先生は、長年、人のやさしさを見る「実験」を行なってこられた。研究や実験で忙しそうにしている学生に、わざと「お腹がすいたから、パンを買ってきてくれないか。」とお使いを頼むのだそうだ。それに対して学生がどんな反応を示し、将来どのように成長していくかを多数のサンプルから統計を取って
①「はい。すぐ行ってきます」と二つ返事ですみやかに席を立つ
②「わかりました」とやりかけの仕事をすぐに一段落させてから行く
③「これをしてから行きますから、少し待ってください」と当面の仕事を優先させる
④いかにも気乗りのしない様子で、黙ってしぶしぶ席を立つ
⑤「なんで、私が先生のパンを買いにいかなくてはいけないのですか」と食ってかかり、結局行かない
の5つのパターンに分類された。その結果だが、①と②のようなやさしい反応を見せた学生は、ほとんど成績も伸び、いい仕事に就き、満ち足りた人生を送ったという。逆に④や⑤のような反応をした人は、仕事を転々としたりして、あまり幸せそうな人生を送っていないということであった。

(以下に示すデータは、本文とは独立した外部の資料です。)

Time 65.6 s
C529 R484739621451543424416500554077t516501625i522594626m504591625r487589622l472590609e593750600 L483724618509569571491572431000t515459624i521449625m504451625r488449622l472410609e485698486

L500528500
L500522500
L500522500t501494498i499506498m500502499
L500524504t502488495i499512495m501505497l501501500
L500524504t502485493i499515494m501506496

この本を読んで、私は反省することしきりであった。若い頃から多くの頼まれごとをしたものだが、④や⑤のような反応をしていなかったかと振り返ると冷や汗が出る。人間としての度量の小ささを今更ながら反省する次第である。
かつて、中村文昭さんの講演を私は3回聴く機会に恵まれた。中村文昭さんは、三重県伊勢でレストランを運営し、感動的なレストランウエディングなども積極的に展開されている企業のオーナーである。全国で年間300回を超える講演活動を行なっており、熱烈なファンも多い。私も良く知る居酒屋てっぺんの大嶋さんとも懇意にされていて、一緒に講演会をされたりもしている。彼は、よく「頼まれ事は、試され事」とおっしゃっているが、事を頼まれた時は、頼んだ人を感動させるくらい本気で取り組むのだそうだ。これこそ上原先生がおっしゃる「やさしさ」であり、度量の大きさである。そういう意味では、私はまだまだ修行が足りんといったところだ。人生は常に修行である。人生はどこまで成長できるかに挑戦する道場である。頼まれごとには、人の期待を上回るように本気で取り組むように心掛けていきたいものである。